Стоит Адаму совершить два шага и возвыситься надо мной, точно монументальный памятник, как цепь противоречивых эмоций начинает встряхивать мою грудь. А когда он опускает руки мне на талию и притягивает к себе ближе, тело вмиг обмякает, превращаясь в мягкую вату, что мечтает окутать Адама собой с головы до пят.
– Я тебя услышал, Лин, – добивает он своим проникновенным голосом. – Но теперь и ты услышь меня.
Харт склоняет лоб к моей макушке и замирает так, тяжело дыша.
– Ты нужна мне. Вся. И потому я ни за что не позволю тебе уйти от меня. Никогда.
Его обнажённая грудь почти касается моего носа, жар смуглой кожи проникает прямо в кровь, пока сердце моё рвётся на кусочки, а в голове звенит его категоричное «никогда».
Ещё несколько месяцев назад, когда я совсем его не знала, я бы заверещала от безграничной радости, услышь от него подобные слова. Но сейчас… никакой радости я не испытываю. Только страх от осознания, что мне от него не спастись. Грусть – потому что знаю – его слова, безусловно, скрывают за собой очередную гадость. И наконец, гнетущее предчувствие беды, которая непременно постигнет меня и Остина, если его план по устранению Адама по какой-то причине провалится.
Глава 15
Николина
Когда Адам сказал, что ни на шаг от меня больше не отойдёт, он действительно имел это в виду.
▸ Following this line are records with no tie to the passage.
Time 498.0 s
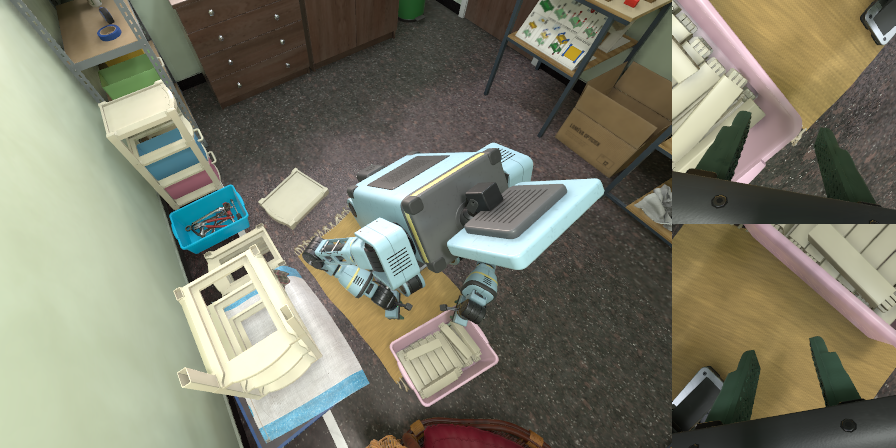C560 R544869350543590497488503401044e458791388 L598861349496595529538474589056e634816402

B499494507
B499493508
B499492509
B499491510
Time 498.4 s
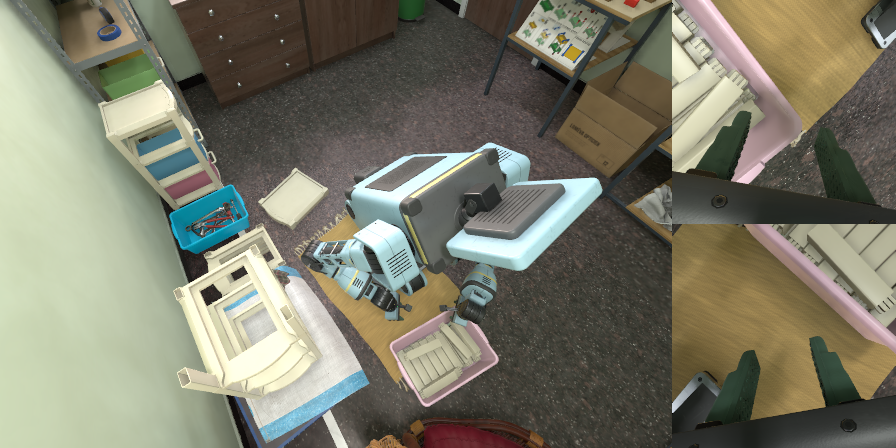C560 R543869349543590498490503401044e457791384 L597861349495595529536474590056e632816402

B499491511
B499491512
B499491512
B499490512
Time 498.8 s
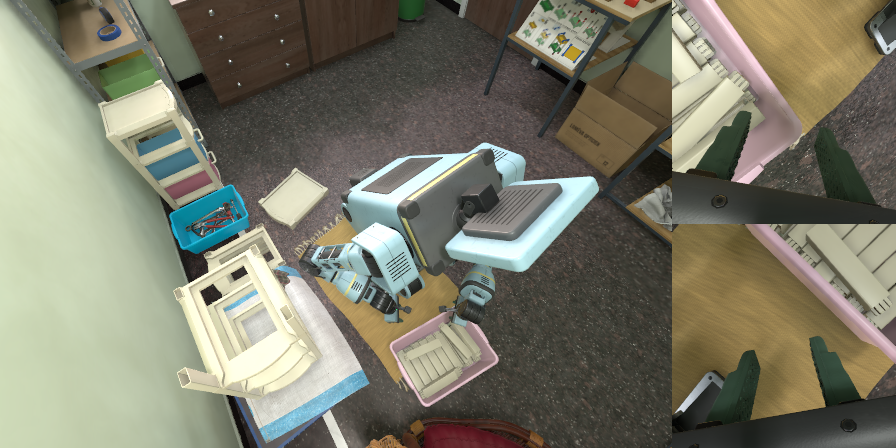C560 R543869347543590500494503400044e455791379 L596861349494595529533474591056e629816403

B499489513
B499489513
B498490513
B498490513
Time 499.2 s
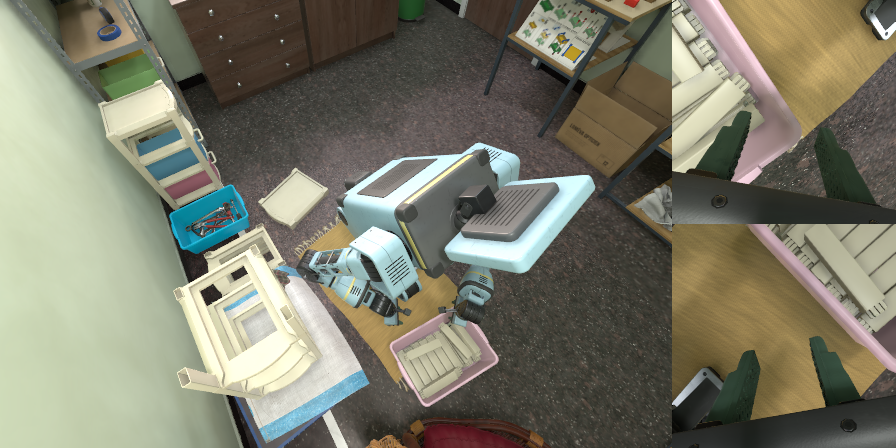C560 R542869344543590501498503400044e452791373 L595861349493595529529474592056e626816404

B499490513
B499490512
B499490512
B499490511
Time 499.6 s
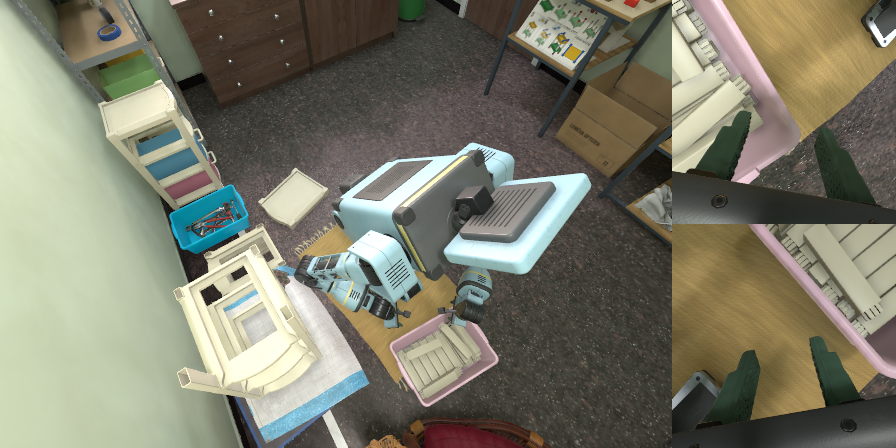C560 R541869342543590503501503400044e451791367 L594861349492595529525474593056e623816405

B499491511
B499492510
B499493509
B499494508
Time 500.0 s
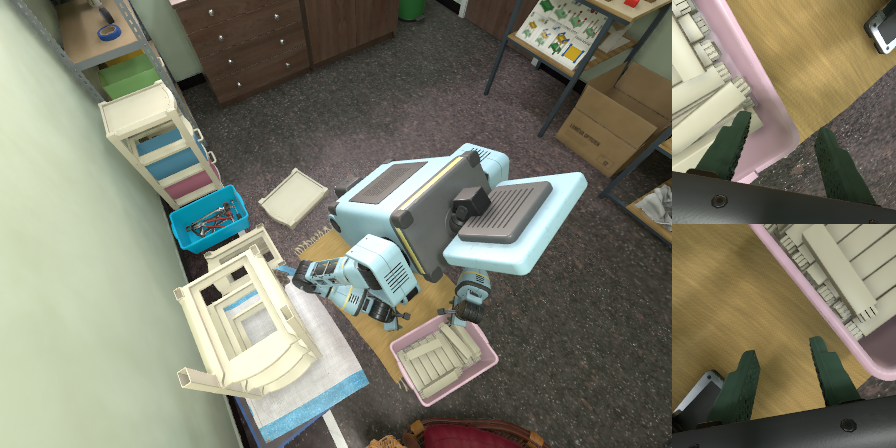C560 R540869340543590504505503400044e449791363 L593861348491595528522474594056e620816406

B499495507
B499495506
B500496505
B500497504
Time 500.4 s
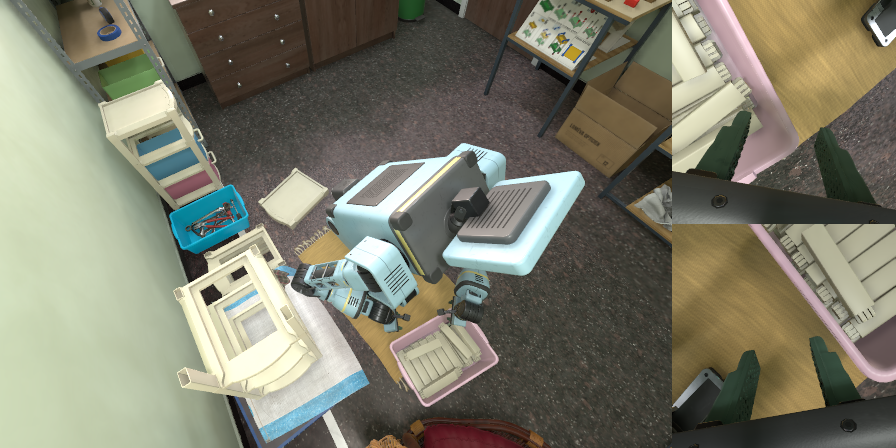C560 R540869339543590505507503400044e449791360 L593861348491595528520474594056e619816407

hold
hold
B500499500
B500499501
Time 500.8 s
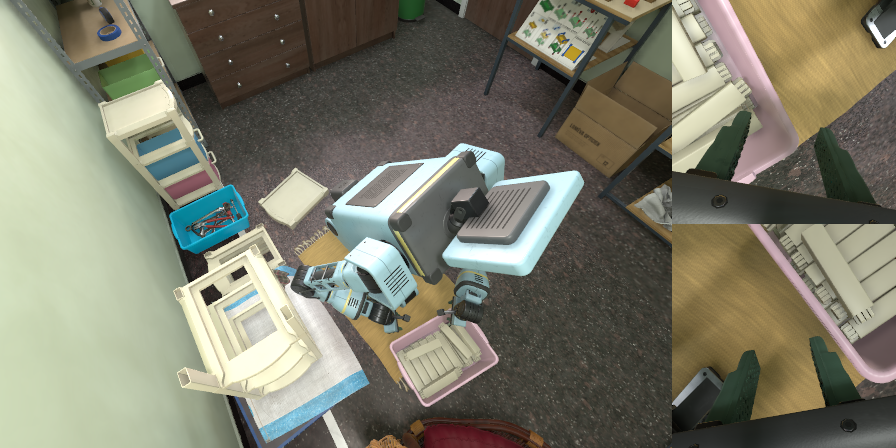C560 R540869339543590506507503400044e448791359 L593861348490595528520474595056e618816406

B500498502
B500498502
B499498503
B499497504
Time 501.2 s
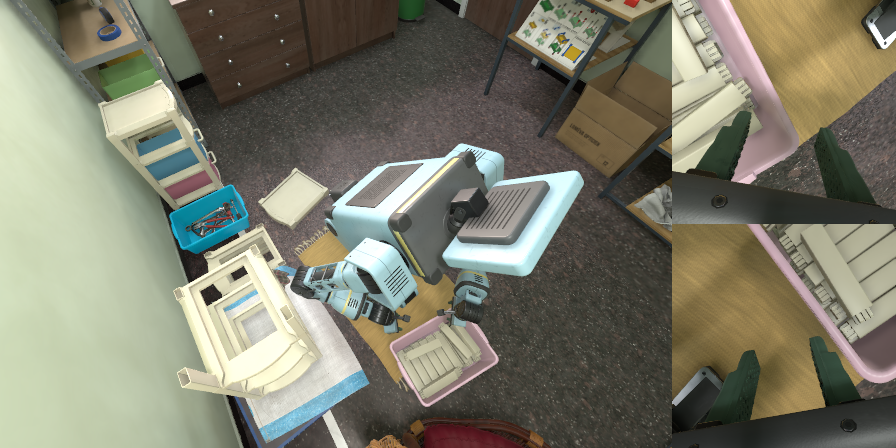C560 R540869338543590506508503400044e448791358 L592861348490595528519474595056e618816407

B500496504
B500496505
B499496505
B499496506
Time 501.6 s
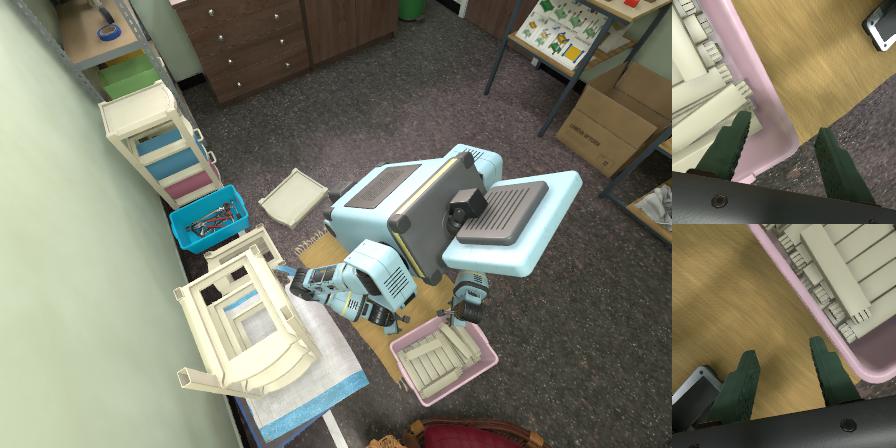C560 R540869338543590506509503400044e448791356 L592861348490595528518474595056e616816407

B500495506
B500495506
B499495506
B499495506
Это я поняла сразу же, как только он взял меня за руку, словно маленького ребёнка, и повёл обратно на виллу. Заставил при нём раздеться, чтобы ещё раз при нормальном освещении осмотреть на наличие повреждений, а когда их не обнаружил, всё равно не успокоился и заявил, что мы должны поехать в больницу и совершить полный осмотр.
Каких трудов мне стоило переубедить его, чтобы не делать этого! По крайней мере, ночью. После всего пережитого стресса у меня сил едва хватало, чтобы переставлять ноги, а ехать куда-то и опять проходить многочисленные проверки – это последнее, чего мне хотелось. Особенно в присутствии Адама. Он же буквально следовал за мной по пятам, куда бы я ни шла, и каждое действие мне приходилось делать под его пристальным взором.
Чудо, что в душ со мной не попёрся и в туалет позволил сходить без надзора. Но стоило мне минут через сорок выйти из ванной, как я тут же встретила его вновь – в моей спальне с подносом с едой, которую, на минуточку, он приготовил и принёс сам. Прислуги-то в доме нет.